A coding style for devices
''''''''''''''''''''''''''

pl011 and HPET were developed independently and sometimes have different
idioms that could be unified.  Peter Maydell made several observations:

  Something I do notice is that there's some inconsistency in
  how we've structured things between the two devices, e.g.:

  * the pl011 main source file is device.rs, but the hpet one
    is hpet.rs

  * some places we use the actual names of bits in registers
    (eg Interrupt's OE, BE, etc consts), and some places we
    seem to have renamed them (e.g. pl011 Flags has clear_to_send
    not CTS, etc)

  * pl011 has defined named fields for its registers, but hpet does
    things like::

       self.config.get() & (1 << HPET_CFG_LEG_RT_SHIFT) != 0

  * pl011 has a split between PL011State and PL011Registers,
    but HPET does not. As I mentioned in an email thread a
    little while back, I feel like the State/Registers split
    is something we should either make a more clear deliberate
    formalised separation that's part of how we recommend
    device models should be designed

  [...]

  I think it would be good to figure out what we think is the
  right, best style, for writing this kind of thing, and be
  consistent. We have long standing problems in the C device
  models where there are multiple different styles for how
  we write them, and it would be good to try to aim for
  more uniformity on the Rust side.

One thing that I noticed is that in Rust QEMU code I tend to rely on
``const`` and ``static`` a lot, and several crates are not friendly
to this style, including the ``bilge`` crate that we use for named
fields and others such as ``bitflags``.  In both cases, this is
related to Rust not having const traits, e.g. for ``from()``/into()``
or operator overloading).  I already have a prototype of a bitflags-like
macro that is more const friendly, and we also need to make a decision
on whether to keep using ``bilge``, fork it, rewrite it or whatever.


Next steps
''''''''''

With respect to missing functionality, tracepoints and logging remain
the highest-priority missing feature, perhaps together with DMA, and the
main blocker before implementing new devices in Rust can be encouraged.
Hopefully this hole will be closed over the summer.
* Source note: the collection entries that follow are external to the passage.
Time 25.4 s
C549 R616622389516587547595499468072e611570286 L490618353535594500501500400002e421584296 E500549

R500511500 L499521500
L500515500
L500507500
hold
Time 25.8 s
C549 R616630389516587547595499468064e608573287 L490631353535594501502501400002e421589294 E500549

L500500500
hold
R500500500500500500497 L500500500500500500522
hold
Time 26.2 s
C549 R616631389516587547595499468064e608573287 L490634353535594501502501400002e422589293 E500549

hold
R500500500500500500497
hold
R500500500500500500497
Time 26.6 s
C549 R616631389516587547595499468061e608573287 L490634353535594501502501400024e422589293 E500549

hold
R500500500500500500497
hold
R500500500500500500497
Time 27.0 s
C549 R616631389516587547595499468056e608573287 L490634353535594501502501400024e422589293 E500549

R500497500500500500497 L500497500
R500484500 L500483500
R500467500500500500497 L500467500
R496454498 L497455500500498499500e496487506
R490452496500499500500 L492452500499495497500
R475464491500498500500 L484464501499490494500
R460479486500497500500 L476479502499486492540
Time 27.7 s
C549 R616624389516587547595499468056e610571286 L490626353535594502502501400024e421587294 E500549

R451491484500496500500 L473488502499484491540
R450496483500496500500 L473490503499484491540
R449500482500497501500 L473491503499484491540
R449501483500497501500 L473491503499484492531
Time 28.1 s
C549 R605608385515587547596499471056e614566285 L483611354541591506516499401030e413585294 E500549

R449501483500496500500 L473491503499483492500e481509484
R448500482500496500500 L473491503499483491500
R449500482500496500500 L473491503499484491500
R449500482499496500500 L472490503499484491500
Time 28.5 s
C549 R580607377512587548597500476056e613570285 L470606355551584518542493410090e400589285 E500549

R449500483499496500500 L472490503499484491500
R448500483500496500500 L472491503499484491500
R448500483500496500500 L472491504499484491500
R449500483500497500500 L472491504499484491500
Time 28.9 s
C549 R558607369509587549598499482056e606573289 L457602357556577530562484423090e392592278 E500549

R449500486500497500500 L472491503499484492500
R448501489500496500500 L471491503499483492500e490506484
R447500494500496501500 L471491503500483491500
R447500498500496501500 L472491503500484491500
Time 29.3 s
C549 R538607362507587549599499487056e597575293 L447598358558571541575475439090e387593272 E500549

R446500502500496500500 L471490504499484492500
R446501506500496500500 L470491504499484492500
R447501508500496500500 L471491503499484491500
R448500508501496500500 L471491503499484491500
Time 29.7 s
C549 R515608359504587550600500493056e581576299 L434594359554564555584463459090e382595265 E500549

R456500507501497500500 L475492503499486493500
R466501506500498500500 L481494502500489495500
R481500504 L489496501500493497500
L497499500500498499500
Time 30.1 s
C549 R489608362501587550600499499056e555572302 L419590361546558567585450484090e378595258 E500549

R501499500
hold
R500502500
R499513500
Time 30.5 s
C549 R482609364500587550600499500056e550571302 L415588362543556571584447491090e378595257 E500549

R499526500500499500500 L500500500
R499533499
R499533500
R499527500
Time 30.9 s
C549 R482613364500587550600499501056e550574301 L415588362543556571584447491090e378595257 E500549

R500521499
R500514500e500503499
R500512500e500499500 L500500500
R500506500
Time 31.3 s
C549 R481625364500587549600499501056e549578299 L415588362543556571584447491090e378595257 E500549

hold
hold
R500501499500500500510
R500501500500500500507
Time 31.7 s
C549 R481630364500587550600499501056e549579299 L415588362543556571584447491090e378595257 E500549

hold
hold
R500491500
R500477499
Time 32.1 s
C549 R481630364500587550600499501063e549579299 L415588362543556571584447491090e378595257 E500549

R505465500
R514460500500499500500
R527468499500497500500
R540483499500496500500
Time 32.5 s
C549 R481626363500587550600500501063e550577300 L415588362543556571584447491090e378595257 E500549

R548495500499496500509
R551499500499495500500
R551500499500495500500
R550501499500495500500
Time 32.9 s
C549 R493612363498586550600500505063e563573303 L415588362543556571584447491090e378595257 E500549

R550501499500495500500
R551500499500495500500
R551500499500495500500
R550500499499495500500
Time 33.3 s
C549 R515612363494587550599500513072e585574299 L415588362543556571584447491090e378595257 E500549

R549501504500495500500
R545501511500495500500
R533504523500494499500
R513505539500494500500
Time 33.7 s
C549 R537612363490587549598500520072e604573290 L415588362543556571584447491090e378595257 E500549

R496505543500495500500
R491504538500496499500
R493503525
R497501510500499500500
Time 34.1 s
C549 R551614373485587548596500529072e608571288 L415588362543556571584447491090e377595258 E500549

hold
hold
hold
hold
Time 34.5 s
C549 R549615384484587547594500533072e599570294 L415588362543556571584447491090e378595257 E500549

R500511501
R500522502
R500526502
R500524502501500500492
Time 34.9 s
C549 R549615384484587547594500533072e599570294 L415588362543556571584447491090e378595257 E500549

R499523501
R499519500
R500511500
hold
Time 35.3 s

On the experimental side, if anybody wants to play with the ``vm-memory``
crate for DMA that would be very interesting.  However, the next steps
I am suggesting are mostly along the lines of cleaning up what is there,
ensuring that we're ready for more widespread usage of Rust in QEMU.

If someone like menial work, splitting the ``qemu_api`` crate is now
possible and a good thing to do.

If someone has good taste, they might go over the code with Peter's
above remarks in mind, cleaning up things so that pl011 and HPET both
provide good examples of Rust code in QEMU.

I also believe it's time to look again at using procedural macros to
simplify declaring QOM/qdev classes.  For example::

    #[derive(qemu_api_macros::Object(class_name="pl011", class=PL011Class))]
    #[derive(qemu_api_macros::Device(vmsd=VMSTATE_HPET))
    pub struct PL011State {
        pub parent_obj: ParentField<SysBusDevice>,
        pub iomem: MemoryRegion,
        pub regs: BqlRefCell<PL011Registers>,
        pub interrupts: [InterruptSource; IRQMASK.len()],
        pub clock: Owned<Clock>,

        #[qemu_api_macros::property(name="chr")]
        pub char_backend: CharBackend,

        #[qemu_api_macros::property(name="migrate-clk", default=true)]
        pub migrate_clock: bool,
    }

Related to this I have found recently the `attrs crate
<https://docs.rs/attrs/>`__, which provides an easy way to parse the
contents of attributes in a procedural macro.